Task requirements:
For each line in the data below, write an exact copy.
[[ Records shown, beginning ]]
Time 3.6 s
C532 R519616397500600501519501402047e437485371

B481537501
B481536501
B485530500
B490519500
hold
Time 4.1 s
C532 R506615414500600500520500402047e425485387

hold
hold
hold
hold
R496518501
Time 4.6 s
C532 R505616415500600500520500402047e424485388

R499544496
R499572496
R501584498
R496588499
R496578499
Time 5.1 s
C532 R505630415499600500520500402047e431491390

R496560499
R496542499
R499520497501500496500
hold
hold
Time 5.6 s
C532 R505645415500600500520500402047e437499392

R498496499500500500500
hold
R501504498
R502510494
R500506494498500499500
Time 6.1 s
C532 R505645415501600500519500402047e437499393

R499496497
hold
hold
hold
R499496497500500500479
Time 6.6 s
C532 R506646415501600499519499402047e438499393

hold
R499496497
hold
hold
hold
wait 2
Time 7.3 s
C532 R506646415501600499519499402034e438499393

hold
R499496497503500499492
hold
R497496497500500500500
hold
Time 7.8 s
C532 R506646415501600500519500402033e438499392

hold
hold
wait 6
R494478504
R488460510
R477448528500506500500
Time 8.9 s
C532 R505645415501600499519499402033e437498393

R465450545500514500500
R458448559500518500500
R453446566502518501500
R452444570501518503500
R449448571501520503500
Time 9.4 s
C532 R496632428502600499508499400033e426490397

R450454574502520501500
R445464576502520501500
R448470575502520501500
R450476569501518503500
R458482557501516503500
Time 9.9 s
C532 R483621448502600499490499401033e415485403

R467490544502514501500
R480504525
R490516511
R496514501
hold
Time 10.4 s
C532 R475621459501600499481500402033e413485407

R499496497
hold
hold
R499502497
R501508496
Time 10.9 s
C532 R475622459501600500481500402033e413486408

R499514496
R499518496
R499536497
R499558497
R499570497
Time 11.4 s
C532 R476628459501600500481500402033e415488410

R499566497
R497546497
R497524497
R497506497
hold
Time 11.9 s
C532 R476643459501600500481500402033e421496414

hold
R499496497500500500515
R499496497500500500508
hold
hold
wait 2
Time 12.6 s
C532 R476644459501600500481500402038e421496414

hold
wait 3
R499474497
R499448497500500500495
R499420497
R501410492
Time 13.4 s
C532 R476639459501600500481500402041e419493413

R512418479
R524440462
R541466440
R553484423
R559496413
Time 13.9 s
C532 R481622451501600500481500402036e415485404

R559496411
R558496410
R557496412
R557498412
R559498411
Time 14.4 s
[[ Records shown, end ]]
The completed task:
Time 3.6 s
C532 R519616397500600501519501402047e437485371

B481537501
B481536501
B485530500
B490519500
hold
Time 4.1 s
C532 R506615414500600500520500402047e425485387

hold
hold
hold
hold
R496518501
Time 4.6 s
C532 R505616415500600500520500402047e424485388

R499544496
R499572496
R501584498
R496588499
R496578499
Time 5.1 s
C532 R505630415499600500520500402047e431491390

R496560499
R496542499
R499520497501500496500
hold
hold
Time 5.6 s
C532 R505645415500600500520500402047e437499392

R498496499500500500500
hold
R501504498
R502510494
R500506494498500499500
Time 6.1 s
C532 R505645415501600500519500402047e437499393

R499496497
hold
hold
hold
R499496497500500500479
Time 6.6 s
C532 R506646415501600499519499402047e438499393

hold
R499496497
hold
hold
hold
wait 2
Time 7.3 s
C532 R506646415501600499519499402034e438499393

hold
R499496497503500499492
hold
R497496497500500500500
hold
Time 7.8 s
C532 R506646415501600500519500402033e438499392

hold
hold
wait 6
R494478504
R488460510
R477448528500506500500
Time 8.9 s
C532 R505645415501600499519499402033e437498393

R465450545500514500500
R458448559500518500500
R453446566502518501500
R452444570501518503500
R449448571501520503500
Time 9.4 s
C532 R496632428502600499508499400033e426490397

R450454574502520501500
R445464576502520501500
R448470575502520501500
R450476569501518503500
R458482557501516503500
Time 9.9 s
C532 R483621448502600499490499401033e415485403

R467490544502514501500
R480504525
R490516511
R496514501
hold
Time 10.4 s
C532 R475621459501600499481500402033e413485407

R499496497
hold
hold
R499502497
R501508496
Time 10.9 s
C532 R475622459501600500481500402033e413486408

R499514496
R499518496
R499536497
R499558497
R499570497
Time 11.4 s
C532 R476628459501600500481500402033e415488410

R499566497
R497546497
R497524497
R497506497
hold
Time 11.9 s
C532 R476643459501600500481500402033e421496414

hold
R499496497500500500515
R499496497500500500508
hold
hold
wait 2
Time 12.6 s
C532 R476644459501600500481500402038e421496414

hold
wait 3
R499474497
R499448497500500500495
R499420497
R501410492
Time 13.4 s
C532 R476639459501600500481500402041e419493413

R512418479
R524440462
R541466440
R553484423
R559496413
Time 13.9 s
C532 R481622451501600500481500402036e415485404

R559496411
R558496410
R557496412
R557498412
R559498411
Time 14.4 s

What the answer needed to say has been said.